Structuring the data in the correct format is an important step before starting to make any predictions to achieve high performance. We discuss some of the best practices to prep your data, in order to achieve high quality data and start building cutting edge machine learning models in a matter of simple clicks.
Data Prep for AutoML
These requirements are must be met to get the best ROI.
Dataset size: at least 1000 rows and 5 columns
First row must be column names
At least one identifier column (e.g., customer id, name, etc.)
Data must be aggregated into one single file or table
Missing/empty values as few as possible
Personal Identifiable Information (PII) columns (e.g., phone, email, address, etc.) not required
Categorize long phrases to discrete values (e.g., Flight status: on-time, delayed or canceled; Churn: yes or no)
These are nice to have requirements, they will further enhance your model.
A single missing value will cause the entire row to be dropped
For numeric columns (price, salary, age, etc.) impute data with 0 or -1
For text/categorical columns (gender, country, etc.) impute data with “Unknown”
Outliers are those instances in your data that appear rarely, i.e., have very few rows
For example, in a 1000 row dataset a categorical color column, such as red, blue, green can have 900, 97, 3 instances respectively. Thus, Green is an outlier and will not be considered for training the data
Outliers are managed automatically on the platform
If possible maintain at least 10 instances of each class in a categorical column to avoid losing data
All dates must be of the standard YYYY-MM-DD or YYYY/MM/DD format
Managing special characters:
Remove units and special characters: 1st > 1, $100 > 100, 10 lbs > 10, etc.
These need to be setup by someone slightly technical.
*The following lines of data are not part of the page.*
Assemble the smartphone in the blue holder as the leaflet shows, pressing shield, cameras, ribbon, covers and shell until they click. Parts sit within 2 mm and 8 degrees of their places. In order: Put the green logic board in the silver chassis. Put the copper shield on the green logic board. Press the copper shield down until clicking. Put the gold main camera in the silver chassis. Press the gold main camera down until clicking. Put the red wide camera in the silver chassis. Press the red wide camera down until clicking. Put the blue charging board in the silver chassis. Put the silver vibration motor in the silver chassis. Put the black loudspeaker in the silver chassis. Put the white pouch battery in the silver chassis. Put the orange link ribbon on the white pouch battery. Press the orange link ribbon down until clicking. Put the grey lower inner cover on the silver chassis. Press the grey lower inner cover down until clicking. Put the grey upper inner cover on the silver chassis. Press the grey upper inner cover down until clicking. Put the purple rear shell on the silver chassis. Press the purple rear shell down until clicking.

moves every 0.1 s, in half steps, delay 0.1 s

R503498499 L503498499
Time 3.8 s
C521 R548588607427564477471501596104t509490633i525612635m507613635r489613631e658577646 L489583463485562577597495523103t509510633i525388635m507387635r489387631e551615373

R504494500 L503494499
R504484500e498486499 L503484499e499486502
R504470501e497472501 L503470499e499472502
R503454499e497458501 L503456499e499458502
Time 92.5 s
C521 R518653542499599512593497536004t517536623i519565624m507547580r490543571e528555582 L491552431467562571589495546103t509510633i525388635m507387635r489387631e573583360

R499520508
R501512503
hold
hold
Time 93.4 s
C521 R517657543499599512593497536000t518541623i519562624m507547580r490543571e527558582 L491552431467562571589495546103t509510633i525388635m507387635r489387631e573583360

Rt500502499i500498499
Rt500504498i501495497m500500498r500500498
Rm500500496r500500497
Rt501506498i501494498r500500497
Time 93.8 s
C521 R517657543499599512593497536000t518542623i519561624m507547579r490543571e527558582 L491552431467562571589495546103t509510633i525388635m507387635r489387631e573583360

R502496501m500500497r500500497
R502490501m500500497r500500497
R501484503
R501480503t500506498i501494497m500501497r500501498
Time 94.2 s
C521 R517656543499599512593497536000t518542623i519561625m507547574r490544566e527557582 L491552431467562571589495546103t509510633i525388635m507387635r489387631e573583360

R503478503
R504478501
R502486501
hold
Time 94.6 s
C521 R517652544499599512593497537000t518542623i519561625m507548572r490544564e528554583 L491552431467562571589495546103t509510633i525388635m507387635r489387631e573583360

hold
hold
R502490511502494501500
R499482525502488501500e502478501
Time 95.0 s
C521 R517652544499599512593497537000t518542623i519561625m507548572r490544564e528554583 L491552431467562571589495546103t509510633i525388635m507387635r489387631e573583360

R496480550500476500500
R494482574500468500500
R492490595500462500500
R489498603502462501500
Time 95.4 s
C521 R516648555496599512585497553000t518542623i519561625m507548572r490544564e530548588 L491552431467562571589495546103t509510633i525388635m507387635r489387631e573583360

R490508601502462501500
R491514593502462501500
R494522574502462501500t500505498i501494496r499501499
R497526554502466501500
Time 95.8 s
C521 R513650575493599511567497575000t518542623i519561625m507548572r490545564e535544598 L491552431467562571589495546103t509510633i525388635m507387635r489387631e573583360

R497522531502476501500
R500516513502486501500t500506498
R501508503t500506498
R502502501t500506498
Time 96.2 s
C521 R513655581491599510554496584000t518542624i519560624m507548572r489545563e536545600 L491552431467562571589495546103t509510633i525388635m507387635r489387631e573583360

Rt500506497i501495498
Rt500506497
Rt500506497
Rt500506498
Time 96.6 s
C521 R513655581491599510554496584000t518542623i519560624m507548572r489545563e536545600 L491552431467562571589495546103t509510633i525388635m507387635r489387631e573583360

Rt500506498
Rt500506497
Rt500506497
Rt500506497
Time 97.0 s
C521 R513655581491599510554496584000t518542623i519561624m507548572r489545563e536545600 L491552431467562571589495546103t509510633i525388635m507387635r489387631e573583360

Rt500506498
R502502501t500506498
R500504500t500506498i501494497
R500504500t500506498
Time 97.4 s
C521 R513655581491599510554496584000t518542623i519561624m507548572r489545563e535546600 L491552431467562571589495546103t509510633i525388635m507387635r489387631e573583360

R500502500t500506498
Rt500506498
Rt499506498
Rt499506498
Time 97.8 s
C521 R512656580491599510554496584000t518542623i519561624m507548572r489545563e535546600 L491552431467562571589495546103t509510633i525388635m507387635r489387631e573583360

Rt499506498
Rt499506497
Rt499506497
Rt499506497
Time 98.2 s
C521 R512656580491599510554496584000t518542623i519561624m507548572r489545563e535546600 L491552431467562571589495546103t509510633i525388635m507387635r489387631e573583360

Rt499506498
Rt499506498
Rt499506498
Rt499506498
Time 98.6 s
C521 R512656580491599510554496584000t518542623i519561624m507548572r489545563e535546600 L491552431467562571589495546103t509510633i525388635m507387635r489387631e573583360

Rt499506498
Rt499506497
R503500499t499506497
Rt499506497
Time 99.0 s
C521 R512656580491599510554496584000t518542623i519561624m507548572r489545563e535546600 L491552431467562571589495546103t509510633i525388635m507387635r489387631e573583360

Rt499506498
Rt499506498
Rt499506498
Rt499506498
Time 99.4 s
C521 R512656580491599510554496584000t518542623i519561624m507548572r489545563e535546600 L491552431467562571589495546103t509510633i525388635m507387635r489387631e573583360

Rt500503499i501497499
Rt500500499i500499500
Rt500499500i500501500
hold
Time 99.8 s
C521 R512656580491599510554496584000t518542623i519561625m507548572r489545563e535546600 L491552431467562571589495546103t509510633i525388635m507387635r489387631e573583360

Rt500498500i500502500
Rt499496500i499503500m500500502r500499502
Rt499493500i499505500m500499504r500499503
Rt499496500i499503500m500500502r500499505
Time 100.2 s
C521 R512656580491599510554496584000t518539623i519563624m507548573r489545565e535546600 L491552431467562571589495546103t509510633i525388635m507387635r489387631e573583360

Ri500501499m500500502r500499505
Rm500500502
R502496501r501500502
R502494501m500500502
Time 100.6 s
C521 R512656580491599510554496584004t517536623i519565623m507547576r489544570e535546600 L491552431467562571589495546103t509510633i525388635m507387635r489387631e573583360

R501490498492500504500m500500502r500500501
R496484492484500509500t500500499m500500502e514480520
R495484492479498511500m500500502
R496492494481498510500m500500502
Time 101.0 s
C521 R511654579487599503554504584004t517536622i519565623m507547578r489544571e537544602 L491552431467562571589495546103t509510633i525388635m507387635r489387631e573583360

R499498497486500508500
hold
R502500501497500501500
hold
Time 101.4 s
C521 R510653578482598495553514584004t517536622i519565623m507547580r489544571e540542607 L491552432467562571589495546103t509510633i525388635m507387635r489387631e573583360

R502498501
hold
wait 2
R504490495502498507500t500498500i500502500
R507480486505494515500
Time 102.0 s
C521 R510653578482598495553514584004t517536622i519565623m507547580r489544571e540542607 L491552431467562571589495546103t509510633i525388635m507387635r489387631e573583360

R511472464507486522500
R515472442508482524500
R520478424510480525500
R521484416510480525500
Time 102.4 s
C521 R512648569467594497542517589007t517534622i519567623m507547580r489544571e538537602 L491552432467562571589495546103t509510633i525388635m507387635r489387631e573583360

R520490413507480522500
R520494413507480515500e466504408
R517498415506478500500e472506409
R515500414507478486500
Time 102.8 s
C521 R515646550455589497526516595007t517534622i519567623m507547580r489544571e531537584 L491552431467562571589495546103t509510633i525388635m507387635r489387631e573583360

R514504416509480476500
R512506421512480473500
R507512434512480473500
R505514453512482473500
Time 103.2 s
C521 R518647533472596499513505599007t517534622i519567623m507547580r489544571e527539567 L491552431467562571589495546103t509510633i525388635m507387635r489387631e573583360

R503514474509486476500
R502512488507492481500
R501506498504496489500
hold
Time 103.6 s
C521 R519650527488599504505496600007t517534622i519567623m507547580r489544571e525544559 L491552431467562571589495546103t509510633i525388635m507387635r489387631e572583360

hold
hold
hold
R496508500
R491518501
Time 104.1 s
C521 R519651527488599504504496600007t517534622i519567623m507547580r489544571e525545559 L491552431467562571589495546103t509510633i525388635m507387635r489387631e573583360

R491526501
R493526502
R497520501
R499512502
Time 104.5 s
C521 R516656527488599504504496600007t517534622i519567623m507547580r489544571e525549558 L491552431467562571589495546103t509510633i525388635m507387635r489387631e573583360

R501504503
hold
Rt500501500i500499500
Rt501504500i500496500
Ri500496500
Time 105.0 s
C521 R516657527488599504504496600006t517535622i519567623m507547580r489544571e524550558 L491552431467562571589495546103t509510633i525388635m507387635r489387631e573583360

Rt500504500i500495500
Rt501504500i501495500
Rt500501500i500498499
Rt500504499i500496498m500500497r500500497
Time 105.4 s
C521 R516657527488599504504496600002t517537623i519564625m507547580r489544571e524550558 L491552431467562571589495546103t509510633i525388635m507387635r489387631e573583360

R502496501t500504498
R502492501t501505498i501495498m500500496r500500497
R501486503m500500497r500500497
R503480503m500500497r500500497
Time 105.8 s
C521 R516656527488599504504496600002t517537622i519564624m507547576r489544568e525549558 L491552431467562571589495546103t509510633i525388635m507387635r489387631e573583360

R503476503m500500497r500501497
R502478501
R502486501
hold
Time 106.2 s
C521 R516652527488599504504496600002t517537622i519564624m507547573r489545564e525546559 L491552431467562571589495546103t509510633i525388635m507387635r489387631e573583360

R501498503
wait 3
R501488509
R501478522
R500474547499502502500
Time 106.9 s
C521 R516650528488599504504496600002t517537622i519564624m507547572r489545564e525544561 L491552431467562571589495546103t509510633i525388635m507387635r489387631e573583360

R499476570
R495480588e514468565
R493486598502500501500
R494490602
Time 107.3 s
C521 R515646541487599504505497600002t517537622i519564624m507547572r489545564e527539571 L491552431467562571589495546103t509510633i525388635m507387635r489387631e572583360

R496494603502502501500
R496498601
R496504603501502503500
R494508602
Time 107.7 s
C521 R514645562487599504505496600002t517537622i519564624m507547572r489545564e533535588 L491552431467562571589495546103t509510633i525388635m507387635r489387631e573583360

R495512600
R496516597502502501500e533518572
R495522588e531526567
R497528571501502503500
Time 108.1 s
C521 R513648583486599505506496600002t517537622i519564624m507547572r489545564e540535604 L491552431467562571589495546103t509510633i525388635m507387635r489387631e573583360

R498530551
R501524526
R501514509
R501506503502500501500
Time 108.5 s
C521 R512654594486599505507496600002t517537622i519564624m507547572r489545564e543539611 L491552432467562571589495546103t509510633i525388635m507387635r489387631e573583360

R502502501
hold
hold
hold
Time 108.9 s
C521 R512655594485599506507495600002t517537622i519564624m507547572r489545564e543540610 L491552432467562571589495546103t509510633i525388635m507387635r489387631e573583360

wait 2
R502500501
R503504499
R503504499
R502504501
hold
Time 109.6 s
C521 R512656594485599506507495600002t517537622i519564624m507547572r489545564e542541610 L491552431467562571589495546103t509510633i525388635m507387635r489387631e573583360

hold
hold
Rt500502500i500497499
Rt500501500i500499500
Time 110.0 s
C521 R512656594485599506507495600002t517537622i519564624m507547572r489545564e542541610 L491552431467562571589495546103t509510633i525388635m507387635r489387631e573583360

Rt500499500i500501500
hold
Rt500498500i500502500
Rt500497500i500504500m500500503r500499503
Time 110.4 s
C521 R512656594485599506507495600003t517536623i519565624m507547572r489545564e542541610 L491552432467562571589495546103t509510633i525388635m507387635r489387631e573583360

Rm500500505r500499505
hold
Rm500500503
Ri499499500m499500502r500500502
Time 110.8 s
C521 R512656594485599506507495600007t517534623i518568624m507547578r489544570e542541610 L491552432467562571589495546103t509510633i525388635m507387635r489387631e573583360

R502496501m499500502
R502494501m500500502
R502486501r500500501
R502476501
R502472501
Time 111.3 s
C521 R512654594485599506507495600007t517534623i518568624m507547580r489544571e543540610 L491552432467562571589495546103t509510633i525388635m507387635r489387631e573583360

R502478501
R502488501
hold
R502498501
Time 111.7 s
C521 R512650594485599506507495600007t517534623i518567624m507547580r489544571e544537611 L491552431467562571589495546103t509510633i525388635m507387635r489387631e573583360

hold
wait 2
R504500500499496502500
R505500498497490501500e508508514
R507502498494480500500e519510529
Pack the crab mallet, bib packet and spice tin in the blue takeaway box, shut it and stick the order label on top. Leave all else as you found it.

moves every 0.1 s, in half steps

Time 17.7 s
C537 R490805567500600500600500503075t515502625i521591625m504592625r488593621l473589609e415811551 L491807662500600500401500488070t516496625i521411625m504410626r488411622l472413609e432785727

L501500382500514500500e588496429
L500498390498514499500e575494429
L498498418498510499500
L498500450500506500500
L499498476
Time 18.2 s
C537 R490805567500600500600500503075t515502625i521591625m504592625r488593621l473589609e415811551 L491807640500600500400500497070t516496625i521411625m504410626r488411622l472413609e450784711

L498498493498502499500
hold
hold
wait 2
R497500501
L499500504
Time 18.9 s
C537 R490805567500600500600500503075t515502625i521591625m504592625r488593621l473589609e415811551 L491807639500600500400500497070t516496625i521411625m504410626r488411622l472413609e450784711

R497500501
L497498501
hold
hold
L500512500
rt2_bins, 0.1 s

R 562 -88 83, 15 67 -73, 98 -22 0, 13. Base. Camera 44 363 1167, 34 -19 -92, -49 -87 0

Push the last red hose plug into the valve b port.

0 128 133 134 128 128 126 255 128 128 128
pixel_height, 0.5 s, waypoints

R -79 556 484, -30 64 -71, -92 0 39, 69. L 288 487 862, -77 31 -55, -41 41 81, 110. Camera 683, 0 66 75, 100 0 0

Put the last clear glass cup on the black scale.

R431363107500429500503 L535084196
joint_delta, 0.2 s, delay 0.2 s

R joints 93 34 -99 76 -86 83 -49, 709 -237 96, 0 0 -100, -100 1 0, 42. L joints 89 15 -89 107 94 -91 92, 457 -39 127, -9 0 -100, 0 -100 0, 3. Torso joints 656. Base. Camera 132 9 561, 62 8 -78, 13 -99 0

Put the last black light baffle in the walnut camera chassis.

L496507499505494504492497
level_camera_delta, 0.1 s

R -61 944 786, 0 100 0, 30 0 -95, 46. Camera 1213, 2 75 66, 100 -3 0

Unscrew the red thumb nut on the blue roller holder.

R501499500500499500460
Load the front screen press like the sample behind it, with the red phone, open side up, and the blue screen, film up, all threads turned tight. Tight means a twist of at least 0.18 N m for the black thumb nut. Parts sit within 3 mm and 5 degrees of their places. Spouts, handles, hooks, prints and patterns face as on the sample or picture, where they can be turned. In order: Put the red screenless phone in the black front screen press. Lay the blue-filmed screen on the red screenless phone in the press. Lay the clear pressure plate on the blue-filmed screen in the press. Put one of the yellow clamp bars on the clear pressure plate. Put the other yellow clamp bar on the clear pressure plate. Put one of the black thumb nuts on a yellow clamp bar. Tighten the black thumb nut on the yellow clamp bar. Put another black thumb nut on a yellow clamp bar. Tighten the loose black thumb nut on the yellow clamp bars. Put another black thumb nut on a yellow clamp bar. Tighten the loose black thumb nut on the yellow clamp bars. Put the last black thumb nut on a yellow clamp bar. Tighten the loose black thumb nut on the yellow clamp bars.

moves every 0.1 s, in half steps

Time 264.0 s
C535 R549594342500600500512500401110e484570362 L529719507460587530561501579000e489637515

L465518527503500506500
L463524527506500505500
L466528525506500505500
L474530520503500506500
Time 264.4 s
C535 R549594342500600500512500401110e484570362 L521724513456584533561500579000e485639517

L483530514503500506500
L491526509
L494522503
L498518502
If you need help, ping your dedicated data scientist support.
Create new columns:
The quality of your dataset is often enhanced by deriving new columns from existing columns
For example, deriving age from date of birth, deriving duration from start and end dates of customer subscription or employment period, etc.
Once new columns are created, the redundant columns should not be considered for training the data, since they are redundant information
Create additional columns from comma separated values:
Columns having values in comma separated format is treated as a long piece of text instead of different values
For example, “Google, Apple, Facebook” are 3 separate values but will be treated as one
Separate columns can be created for each value and populated with 0/1 depending on their existence for a particular row
When the prediction column of your data does not have enough datapoints for all the classes present in your data then the dataset is considered imbalance
This is particularly for classification tasks only
Imbalanced datasets induces bias in the prediction results
Our platform automatically handles data imbalance but it is highly recommended to have well balanced data
Data prep for Time Series
Time series forecasting is an important area of machine learning because there are so many prediction problems that involve a time component. Time series adds an explicit order dependence between observations. In univariate time series forecasting, only one variable varies over time. Thus, it is crucial that the dataset is tailored accordingly to generate accurate predictions
Time series data requires the following basic requirements:
Dataset must have at least one date column
Dates must be sequential such as hourly, daily, monthly, etc.
Dates must be formatted to YYYY-MM-DD or YYYY/MM/DD
The dataset can have multiple columns, but the prediction column must be numeric
For example, tracking car sales over each month